Chine: des Mongols manifestent pour défendre leur langue à l'école

Publié le à Pékin (AFP)

Des manifestations et des parents qui refusent d'envoyer leur enfant à l'école: l'enseignement accru du chinois aux dépens du mongol suscite un inhabituel mouvement de protestation en Mongolie-intérieure (nord de la Chine).

La rentrée des classes est placée mardi sous le signe d'une nouvelle politique linguistique dans cette région autonome de quelque 25 millions d'habitants, où les personnes d'ethnie mongole ne représentent plus que 16% de la population, à côté de la majorité han (Chinois de souche).

Toutes les écoles de la région doivent désormais enseigner le mandarin dès le plus jeune âge, selon une directive publiée la semaine dernière par le service régional de l'éducation. Dans toutes les classes, littérature, histoire et morale ne seront plus enseignées en mongol.

La région suit ainsi une politique déjà appliquée dans d'autres régions du pays habitées par des minorités ethniques, comme le Tibet et le Xinjiang (ouest), et visant à propager l'usage du mandarin, la langue officielle du pays.

"Pratiquement tous les Mongols de Mongolie-intérieure sont opposés à ce nouveau programme d'enseignement", a déclaré à l'AFP un éleveur du secteur de Xilingol, du nom de Hu. "Dans quelques décennies, notre langue risque de disparaître".

Des manifestations, rassemblant des centaines de parents et d'élèves face aux forces de l'ordre, se sont produites dans l'ensemble de la région, selon des vidéos transmises à l'AFP par des habitants, tandis que des milliers d'élèves font la grève des cours.

Sur une vidéo, on peut entendre des élèves en uniforme crier "Je jure sur ma vie que j'apprendrai toujours ma langue maternelle".

"Il y a au moins des dizaines de milliers de milliers de gens qui protestent dans toute la Mongolie-intérieure", a déclaré un habitant du secteur de Hinggan, qui a requis l'anonymat par peur des conséquences éventuelles.

"Nous sommes face à une menace contre notre culture traditionnelle, qui relève du génocide", a commenté cet éleveur de 27 ans.

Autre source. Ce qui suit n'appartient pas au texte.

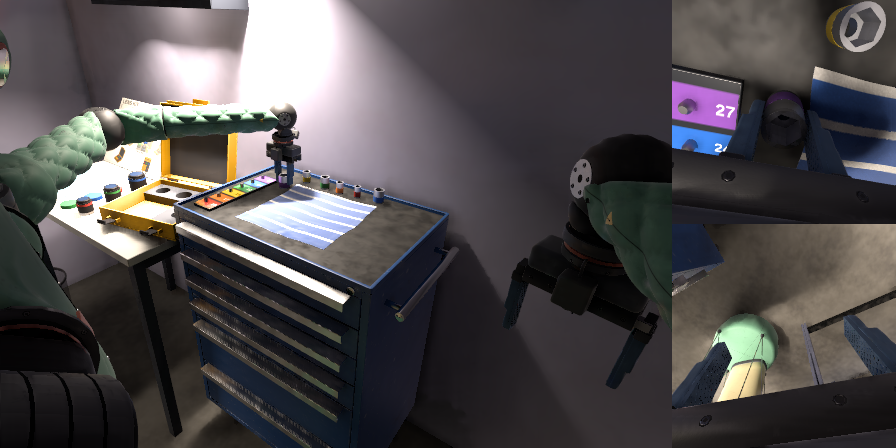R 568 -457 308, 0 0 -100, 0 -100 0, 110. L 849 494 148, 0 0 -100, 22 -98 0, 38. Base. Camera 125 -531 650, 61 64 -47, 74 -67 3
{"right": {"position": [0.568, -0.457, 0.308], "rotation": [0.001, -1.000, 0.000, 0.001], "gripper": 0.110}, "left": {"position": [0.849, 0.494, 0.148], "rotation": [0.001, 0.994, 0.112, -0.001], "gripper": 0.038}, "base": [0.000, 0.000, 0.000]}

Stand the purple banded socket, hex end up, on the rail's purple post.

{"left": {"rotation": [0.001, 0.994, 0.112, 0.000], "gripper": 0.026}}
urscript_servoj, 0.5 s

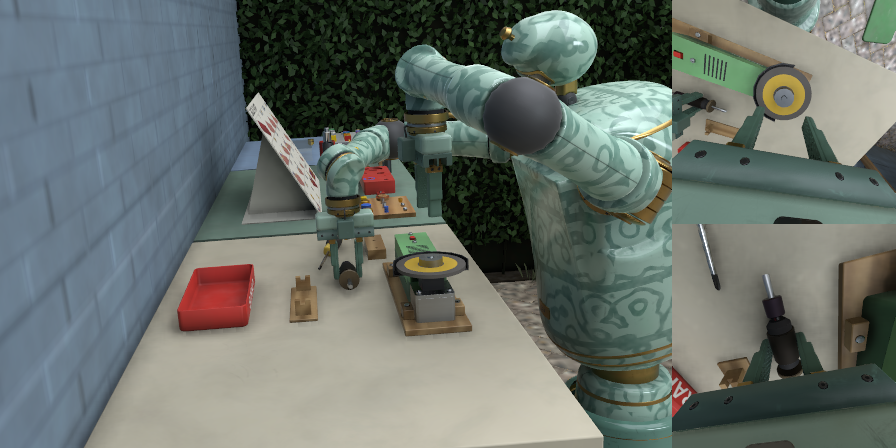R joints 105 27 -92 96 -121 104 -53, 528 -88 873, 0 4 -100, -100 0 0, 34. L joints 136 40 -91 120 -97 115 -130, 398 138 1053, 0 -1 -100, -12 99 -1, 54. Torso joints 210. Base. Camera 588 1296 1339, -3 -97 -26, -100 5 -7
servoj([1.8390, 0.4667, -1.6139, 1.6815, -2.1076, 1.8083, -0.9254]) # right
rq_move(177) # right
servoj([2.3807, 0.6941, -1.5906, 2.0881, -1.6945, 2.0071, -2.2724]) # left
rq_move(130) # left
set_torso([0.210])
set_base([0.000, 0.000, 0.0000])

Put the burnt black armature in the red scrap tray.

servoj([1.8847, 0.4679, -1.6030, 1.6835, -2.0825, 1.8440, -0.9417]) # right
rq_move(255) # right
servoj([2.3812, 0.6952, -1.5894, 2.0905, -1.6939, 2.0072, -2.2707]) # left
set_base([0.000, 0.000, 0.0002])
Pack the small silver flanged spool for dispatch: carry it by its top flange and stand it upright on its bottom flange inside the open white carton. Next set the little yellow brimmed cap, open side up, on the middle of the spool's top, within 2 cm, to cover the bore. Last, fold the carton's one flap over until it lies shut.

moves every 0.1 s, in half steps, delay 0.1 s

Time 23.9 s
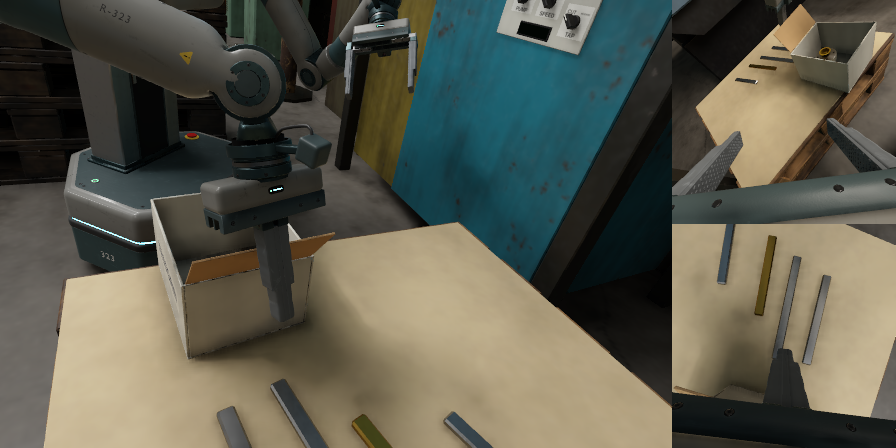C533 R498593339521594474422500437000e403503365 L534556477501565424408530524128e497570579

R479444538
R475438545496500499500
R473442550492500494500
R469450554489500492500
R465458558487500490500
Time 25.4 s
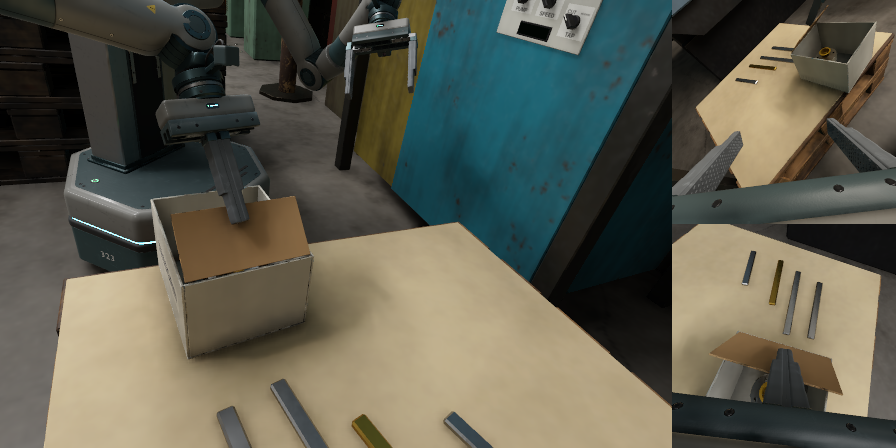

Dans son secteur, plusieurs pensionnats étaient encerclés mardi par des centaines de membres de force de l'ordre, chargés d'empêcher les élèves déjà sur place de quitter les lieux, a-t-il rapporté.

Des parents sont sous la pression des forces de l'ordre qui cherchent à les obliger à envoyer leur enfant à l'école, ont affirmé les deux éleveurs.

L'un d'eux a rapporté qu'une demi-douzaine de parents d'élèves avaient été frappés puis arrêtés lundi soir lors d'une manifestation devant un établissement de la localité de Horqin.

Interrogés, les services éducatifs de la région n'ont pas répondu aux questions de l'AFP. Lundi, ils avaient assuré sur les réseaux sociaux que la durée de l'enseignement en mongol n'était pas modifiée.

De l'autre côté de la frontière, en Mongolie (extérieure), des dizaines de manifestants ont protesté lundi devant l'ambassade de Chine à Oulan-Bator contre la politique linguistique suivie dans ce pays.

"Les habitants de Mongolie-intérieure sont les derniers Mongols qui ont conservé l'alphabet traditionnel", a déclaré à l'AFP Banzragch Bazarsad, un manifestant du mouvement nationaliste Khukh Mongol.

Sous influence soviétique, la Mongolie extérieure a adopté l'alphabet cyrillique dans les années 1940 aux dépens de l'écriture mongole verticale.

"C'est pourquoi dans le monde entier les Mongols sont mécontents que la Chine supprime la langue mongole du programme scolaire", a expliqué le manifestant.